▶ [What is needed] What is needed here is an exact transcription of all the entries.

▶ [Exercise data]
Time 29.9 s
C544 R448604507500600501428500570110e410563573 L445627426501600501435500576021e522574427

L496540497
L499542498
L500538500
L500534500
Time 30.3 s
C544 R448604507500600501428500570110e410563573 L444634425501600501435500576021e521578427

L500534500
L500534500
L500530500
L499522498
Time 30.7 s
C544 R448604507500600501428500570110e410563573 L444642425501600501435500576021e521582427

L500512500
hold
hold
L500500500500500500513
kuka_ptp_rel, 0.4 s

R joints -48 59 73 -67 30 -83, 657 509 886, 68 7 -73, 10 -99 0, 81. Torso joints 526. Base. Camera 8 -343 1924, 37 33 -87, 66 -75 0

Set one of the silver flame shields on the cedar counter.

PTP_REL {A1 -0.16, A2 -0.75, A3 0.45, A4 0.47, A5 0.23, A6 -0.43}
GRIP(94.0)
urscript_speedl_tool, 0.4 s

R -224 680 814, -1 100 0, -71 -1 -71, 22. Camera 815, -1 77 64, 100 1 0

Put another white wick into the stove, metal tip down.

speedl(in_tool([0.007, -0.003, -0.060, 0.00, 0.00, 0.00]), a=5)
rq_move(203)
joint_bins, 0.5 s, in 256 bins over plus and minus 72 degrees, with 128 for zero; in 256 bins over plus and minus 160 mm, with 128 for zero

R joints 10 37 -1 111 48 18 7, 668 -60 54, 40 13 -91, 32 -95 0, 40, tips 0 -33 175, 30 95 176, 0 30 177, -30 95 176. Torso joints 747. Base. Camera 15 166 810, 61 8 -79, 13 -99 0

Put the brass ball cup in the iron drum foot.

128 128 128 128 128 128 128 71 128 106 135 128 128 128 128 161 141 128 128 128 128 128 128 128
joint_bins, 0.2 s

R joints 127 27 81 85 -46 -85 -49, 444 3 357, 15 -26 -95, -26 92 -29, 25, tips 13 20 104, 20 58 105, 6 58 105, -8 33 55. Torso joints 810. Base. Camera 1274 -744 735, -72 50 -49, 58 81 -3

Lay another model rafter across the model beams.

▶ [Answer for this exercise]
Time 29.9 s
C544 R448604507500600501428500570110e410563573 L445627426501600501435500576021e522574427

L496540497
L499542498
L500538500
L500534500
Time 30.3 s
C544 R448604507500600501428500570110e410563573 L444634425501600501435500576021e521578427

L500534500
L500534500
L500530500
L499522498
Time 30.7 s
C544 R448604507500600501428500570110e410563573 L444642425501600501435500576021e521582427

L500512500
hold
hold
L500500500500500500513
kuka_ptp_rel, 0.4 s

R joints -48 59 73 -67 30 -83, 657 509 886, 68 7 -73, 10 -99 0, 81. Torso joints 526. Base. Camera 8 -343 1924, 37 33 -87, 66 -75 0

Set one of the silver flame shields on the cedar counter.

PTP_REL {A1 -0.16, A2 -0.75, A3 0.45, A4 0.47, A5 0.23, A6 -0.43}
GRIP(94.0)
urscript_speedl_tool, 0.4 s

R -224 680 814, -1 100 0, -71 -1 -71, 22. Camera 815, -1 77 64, 100 1 0

Put another white wick into the stove, metal tip down.

speedl(in_tool([0.007, -0.003, -0.060, 0.00, 0.00, 0.00]), a=5)
rq_move(203)
joint_bins, 0.5 s, in 256 bins over plus and minus 72 degrees, with 128 for zero; in 256 bins over plus and minus 160 mm, with 128 for zero

R joints 10 37 -1 111 48 18 7, 668 -60 54, 40 13 -91, 32 -95 0, 40, tips 0 -33 175, 30 95 176, 0 30 177, -30 95 176. Torso joints 747. Base. Camera 15 166 810, 61 8 -79, 13 -99 0

Put the brass ball cup in the iron drum foot.

128 128 128 128 128 128 128 71 128 106 135 128 128 128 128 161 141 128 128 128 128 128 128 128
joint_bins, 0.2 s

R joints 127 27 81 85 -46 -85 -49, 444 3 357, 15 -26 -95, -26 92 -29, 25, tips 13 20 104, 20 58 105, 6 58 105, -8 33 55. Torso joints 810. Base. Camera 1274 -744 735, -72 50 -49, 58 81 -3

Lay another model rafter across the model beams.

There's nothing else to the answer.